Борт судна был липок от свежей смолы. Мы перегнулись через край, прощаясь в последний раз, навалились животами на нагретое солнцем дерево. Матросы подняли якорь, четырехугольный, белый от наросших на нем ракушек, развернулись паруса. Затем гребцы расселись по скамьям и взялись за весла, которые опустились по обоим бортам судна, словно ресницы. Гребцы ожидали команды. Ударили барабаны, поднялись и опустились весла, направляя нас к Трое.

Глава 17

Но сперва к Авлиде. Авлида, лежащая в море указующим перстом, где места вдоль берега довольно, чтобы пристать всем нашим кораблям. Агамемнон пожелал, чтобы его великое воинство собралось в одном месте, прежде чем отплыть. Возможно, это казалось символичным — вся мощь Греции Негодующей.

Посли пяти дней болтанки в суровых водах у Эвбейского побережья мы, наконец, обошли последние рифы на этом извилистом пути, и вот она, Авлида. Она возникла перед нами внезапно, словно сорвали скрывающую ее вуаль — прибрежные воды, занятые судами всех размеров, форм и цветов, побережье, густо усеянное тысячами людей. Выше виднелись полотняные шатры, и их верхушки тянулись к самому горизонту, яркие штандарты указывали на шатры царей. Гребцы наши налегли на весла, направляя корабль к свободному месту у побережья — достаточно большому, чтобы вместить весь наш флот. С пятидесяти кораблей были брошены якоря.

Пропели рога. Мирмидоняне с других кораблей уже высадились и встали на урезе моря в ожидании нас, их туники ярко белели. По знаку, которого мы не заметили, они принялись выкликать имя своего царевича, все две с половиной тысячи человек в один голос. А-хилл! И головы всех бывших на берегу — спартанцев, аргивян, микенцев и остальных, — повернулись к нам. Новость, передаваемая из уст в уста, облетела всех. Ахилл здесь!

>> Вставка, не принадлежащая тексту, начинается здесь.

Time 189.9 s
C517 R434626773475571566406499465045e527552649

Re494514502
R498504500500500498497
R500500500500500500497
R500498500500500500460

Пока матросы опускали сходни, мы смотрели, как собираются на берегу и цари, и новобранцы. Я не мог различить издали царственных ликов, но видел флаги, несомые оруженосцами — желтый Одиссея, синий Диомеда и самый большой, самый яркий — лев на пурпурном фоне, знак Агамемнона из Микен.

Ахилл взглянул на меня, у него перехватило дух — орущая толпа во Фтии была просто ничем в сравнении с этой. Но он был к этому готов. Я понял это по тому, как он выпрямился, как яростной зеленью полыхнули его глаза. Он прошел к сходням и остановился в их начале. Мирмидоняне продолжали выкликать его имя, и теперь к ним присоединились остальные. Широкогрудый капитан из мирмидонян приложил обе ладони ко рту. — Царевич Ахилл, сын царя Пелея и богини Фетиды. Аристос Ахайон!

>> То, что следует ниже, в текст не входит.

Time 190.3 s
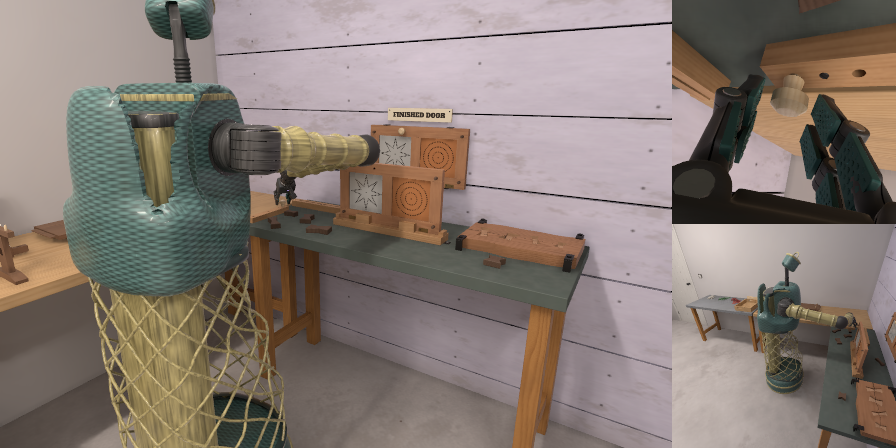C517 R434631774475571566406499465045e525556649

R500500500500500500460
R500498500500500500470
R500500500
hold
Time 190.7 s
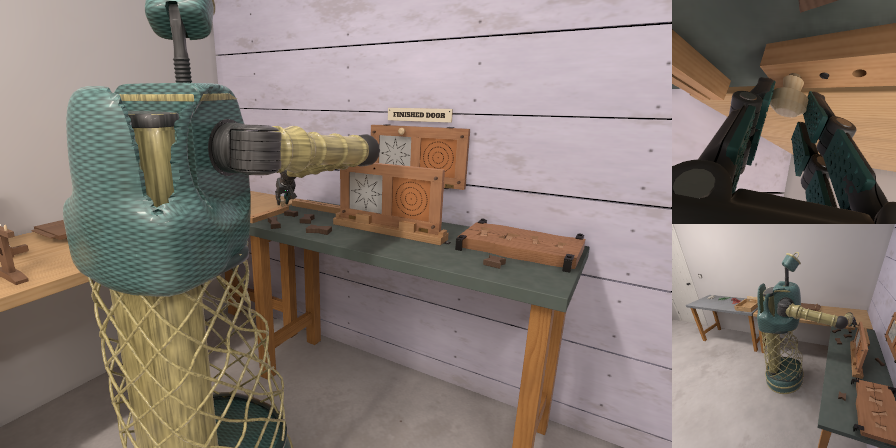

И словно в ответ на это, что-то переменилось вокруг. Яркий солнечный свет упал прямо на Ахилла, зажег золотом его волосы, окрасил золотистым сиянием кожу. Ахилл вдруг словно стал выше, и туника его, смявшаяся было, расправилась и стала белоснежной, словно парус. И волосы отражали свет, словно были пылающим огнем.

По толпе прокатился вздох изумления, и приветственные крики зазвучали еще громче. Фетида, подумал я. Это могла быть только она. Она помогла проявиться божественной природе сына, озаряя каждую пядь его тела. Помогая укрепить его столь дорогой ценой достающуюся славу.

Я заметил тень улыбки в уголках его губ. Он наслаждался этим как впивал и поклонение толпы. Он и не думал, как признавался мне позднее, что такое случится. Но не выказал и тени колебания — для него это не было внове.

Для него освободили проход, он вел прямо туда, в сердце людского моря, где собрались цари. Каждый царственный вождь должен был представиться своим союзникам. Настал черед Ахилла. Он ступил на берег, прошел вдоль приветствовавших его людей и остановился шагах в десяти от царей. Я шел в нескольких шагах позади него.

Нас ожидал Агамемнон. Острый нос его был подобен клюву орла, а в глазах читались алчность и острый ум. Был он крепок и широк в плечах, и ноги его твердо попирали землю. Он казался одновременно зрелым мужем и битым жизнью — насколько мы знали, ему было уже за сорок. Справа от него, на почетном месте, стояли Одиссей и Диомед. Слева я увидел Менелая, царя Спарты и причину войны. Ярко-рыжие волосы, которые я запомнил со сватовства во дворце Тиндарея, теперь подернулись серебристыми нитями седины. Как и его брат, Менелай был высок и широк в груди, плечи его были сильны, как бычья выя. Темные глаза, крючковатый нос и другие обычные в их роду черты у Менелая были словно смягчены. Лицо у него было улыбчивым и приятным глазу, чего не доставало его брату.